CPI/SPX Outlook is generally favorable following aggressive Fed comments last week.

Fed: The post-FOMC speakers tour picks up this week with aggregate comments likely to sound less hawkish than Powell’s press conference last Wednesday.  Late Friday, Chicago Fed President Evans said the cycle ceiling is now only ‘slightly higher’ than levels implied by the September dot plot with a potential to downshift to 50bp or even 25bp hikes going forward.

SPX: Our expected Q4 rally remains intact as long as the S&P 500 (SPX) remains north of technical support at ~3650.  Near-term SPX direction is being dictated by terminal rate expectations that we extract from the OIS forward market.  The SPX has backed off, but remains fairly resilient despite higher terminal rates coming out of Wednesday’s Powell press conference and the recent breakdown in mega-cap Tech stocks.  The mid-October technical signals that had us positioned for a Q4 rally remain firmly in place and lower terminal rate expectations coming out of Thursday’s CPI print are now required.  If realized, our CPI forecast (below) should be enough to keep the Q4 rally scenario in place with other drivers including the passing of midterm elections, favorable positioning, favorable seasonality and the potential for incremental China reopening. Higher terminal rates post-CPI and a break below ~3650 would likely end our Q4 rally narrative, but there’s strong technical support just underneath in the 3500-3525 area.

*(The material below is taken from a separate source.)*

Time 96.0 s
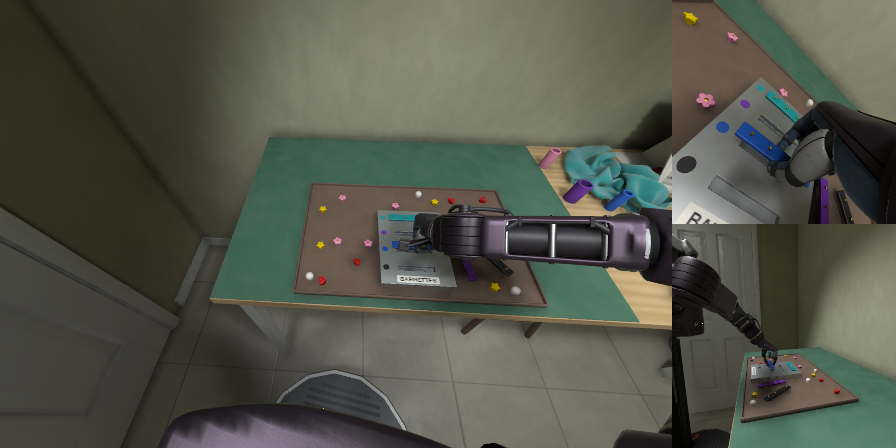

CPI: We expect October headline CPI will come in up +0.6% MoM, leading to a YoY moderation to 7.9% from 8.2% last month. Most of the strength in October headline inflation comes from energy prices following three straight monthly declines.  We expect softer readings in other CPI components including new vehicle prices, used vehicle prices, Apparel prices, communication prices and medical care inflation. We’re looking for core CPI (ex food and fuel) to be up +0.4% MoM and +6.4% YoY vs. September’s +6.6%. We expect most of the gain in core CPI will come from rent measures again with expectations for substantive declines during Q1.